Reize Weimars (1999)

Reize Weimars
Antwort auf einen Leserbrief (Thüringer Landeszeitung vom 11.03.99)

Wenn jemand Weimar als „touristenfeindlich“ scheltet, so muß er entweder einen driftigen Grund haben oder ihm geht es um Pauschalverdächtigungen wie „Unternehmerfeindlichkeit“, die aus einer bestimmten politschen Ecke gegen die Rot-Rot-Grüne Mehrheit im Weimarer Stadtparlament erhoben werden.
Es muß wohl des Weimar-Touristen Geheimnis bleiben, wie er vom Weimarer Busbahnhof quer durch die Innenstadt zur Marstallstraße gelangen konnte, ohne einen der Wegweiser zu den klassischen „highlights“ zu sehen.

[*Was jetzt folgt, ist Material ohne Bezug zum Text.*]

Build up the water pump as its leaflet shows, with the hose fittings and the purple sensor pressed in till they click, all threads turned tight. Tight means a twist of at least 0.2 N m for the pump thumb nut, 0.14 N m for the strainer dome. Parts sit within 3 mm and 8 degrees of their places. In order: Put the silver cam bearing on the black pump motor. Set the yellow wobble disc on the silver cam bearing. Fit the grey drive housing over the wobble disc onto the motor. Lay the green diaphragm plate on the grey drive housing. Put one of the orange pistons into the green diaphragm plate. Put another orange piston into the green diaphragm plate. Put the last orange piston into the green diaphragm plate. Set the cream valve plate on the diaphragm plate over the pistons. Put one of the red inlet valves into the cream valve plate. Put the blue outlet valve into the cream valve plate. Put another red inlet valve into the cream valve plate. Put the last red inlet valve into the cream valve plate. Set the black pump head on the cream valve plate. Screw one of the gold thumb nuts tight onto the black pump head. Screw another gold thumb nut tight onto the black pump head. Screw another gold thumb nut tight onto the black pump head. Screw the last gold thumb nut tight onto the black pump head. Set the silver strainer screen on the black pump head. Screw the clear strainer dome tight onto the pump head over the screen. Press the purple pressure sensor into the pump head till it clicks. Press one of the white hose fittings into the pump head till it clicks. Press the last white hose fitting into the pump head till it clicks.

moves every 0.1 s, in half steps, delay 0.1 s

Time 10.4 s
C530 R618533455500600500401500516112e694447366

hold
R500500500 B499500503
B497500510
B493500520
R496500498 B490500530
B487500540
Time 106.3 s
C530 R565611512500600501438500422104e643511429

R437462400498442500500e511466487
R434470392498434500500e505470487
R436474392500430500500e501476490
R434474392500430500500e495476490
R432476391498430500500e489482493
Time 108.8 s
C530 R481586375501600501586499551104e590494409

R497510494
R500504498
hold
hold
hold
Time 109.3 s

Nicht nur, daß er versäumte, seine „Blechkarosse“ an einem der Stadtrandparkplätze abzustellen oder in der nie besetzten und gut ausgeschilderten Tiefgarage zu verstecken, nein er will auch noch von seiner Parklücke aus direkt zum Goethe-Schiller-Liszt-Bertuch-Haus geleitet werden. Wer so etwas von Weimar erwartet, der hat diese Stadt gründlich missverstanden. Ihr Reiz liegt darin, dass man sie entdecken muss. Sie ist klein und fußläufig zu durchwandern. Sie erschließt sich dem Besucher, wenn er neugierig auf Entdeckungsreise geht – nicht aber, wen er mit der Nase auf das Weltbekannte gestossen werden will. Wer sich dieser Stadt nicht öffnen kann, der solle zuhause bleiben. Übrigens kann man sich auch mal von einer der vielen Hostessen an die Hand nehmen lassen.

Neben den fehlenden Hinweisschildern kritisiert Herr Streckel auch den „auf dem Bürgersteig festgetretenen Dreck und Unrat“. Nun gibt es auch in Weimar viel zu kritisieren, doch das gerade nicht. Ich finde es gerade befremdlich, daß diese Stadt mit ihren neuen Pflasterungen und Fassaden viel zu geschleckt aussieht. Ich freue mich, daß es auch im Kulturstadtjahr noch Baulücken, Baustellen, Unschönes und Unfertiges gibt. Das sind Merkmale von Lebendigkeit und Historizität, die für jede Stadt wichtig sind – auch für eine Kulturhauptstadt. Wer nach Weimar kommt, der sollte nicht das Perfekte, sondern das Anregende suchen, nicht das Reine, sondern das Poetische und nicht den geraden Weg, sondern den ungeraden.